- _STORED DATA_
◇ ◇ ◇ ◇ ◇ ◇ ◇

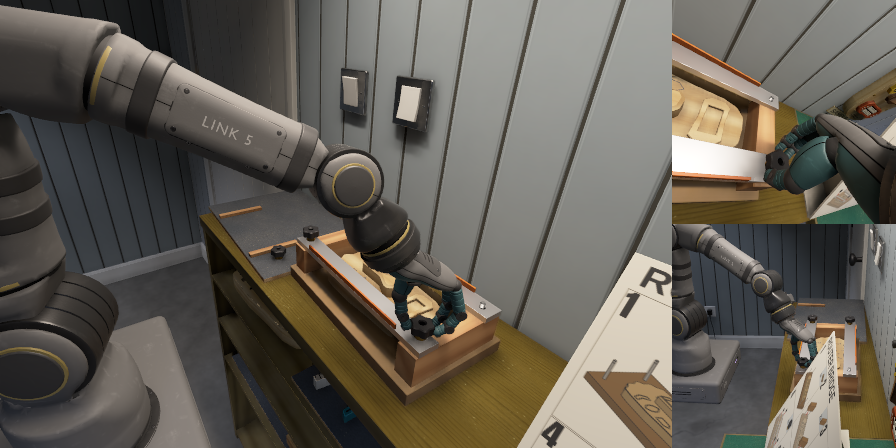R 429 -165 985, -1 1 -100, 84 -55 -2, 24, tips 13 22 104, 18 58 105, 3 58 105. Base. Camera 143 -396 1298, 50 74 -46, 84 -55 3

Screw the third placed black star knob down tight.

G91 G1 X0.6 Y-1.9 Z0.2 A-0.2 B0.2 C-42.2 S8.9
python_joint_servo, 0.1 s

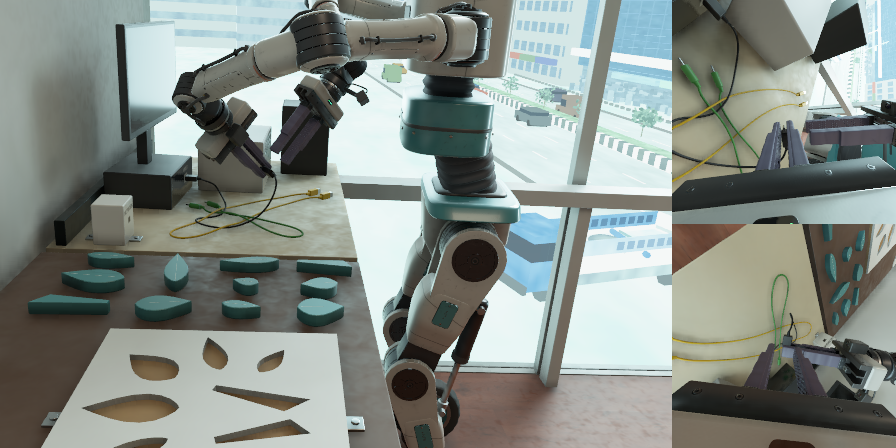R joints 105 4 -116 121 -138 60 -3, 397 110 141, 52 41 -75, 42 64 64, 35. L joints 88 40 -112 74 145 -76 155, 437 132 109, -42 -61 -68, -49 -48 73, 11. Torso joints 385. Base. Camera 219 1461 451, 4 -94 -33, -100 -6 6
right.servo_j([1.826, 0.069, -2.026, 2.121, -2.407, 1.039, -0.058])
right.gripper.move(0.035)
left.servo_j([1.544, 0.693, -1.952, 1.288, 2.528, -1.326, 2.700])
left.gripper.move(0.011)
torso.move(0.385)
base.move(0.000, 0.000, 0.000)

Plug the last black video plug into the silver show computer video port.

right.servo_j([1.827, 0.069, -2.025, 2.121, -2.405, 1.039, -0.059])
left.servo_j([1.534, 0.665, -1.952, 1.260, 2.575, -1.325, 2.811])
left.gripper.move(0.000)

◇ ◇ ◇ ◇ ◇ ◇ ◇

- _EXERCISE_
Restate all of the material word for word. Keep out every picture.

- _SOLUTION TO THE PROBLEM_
R 429 -165 985, -1 1 -100, 84 -55 -2, 24, tips 13 22 104, 18 58 105, 3 58 105. Base. Camera 143 -396 1298, 50 74 -46, 84 -55 3

Screw the third placed black star knob down tight.

G91 G1 X0.6 Y-1.9 Z0.2 A-0.2 B0.2 C-42.2 S8.9
python_joint_servo, 0.1 s

R joints 105 4 -116 121 -138 60 -3, 397 110 141, 52 41 -75, 42 64 64, 35. L joints 88 40 -112 74 145 -76 155, 437 132 109, -42 -61 -68, -49 -48 73, 11. Torso joints 385. Base. Camera 219 1461 451, 4 -94 -33, -100 -6 6
right.servo_j([1.826, 0.069, -2.026, 2.121, -2.407, 1.039, -0.058])
right.gripper.move(0.035)
left.servo_j([1.544, 0.693, -1.952, 1.288, 2.528, -1.326, 2.700])
left.gripper.move(0.011)
torso.move(0.385)
base.move(0.000, 0.000, 0.000)

Plug the last black video plug into the silver show computer video port.

right.servo_j([1.827, 0.069, -2.025, 2.121, -2.405, 1.039, -0.059])
left.servo_j([1.534, 0.665, -1.952, 1.260, 2.575, -1.325, 2.811])
left.gripper.move(0.000)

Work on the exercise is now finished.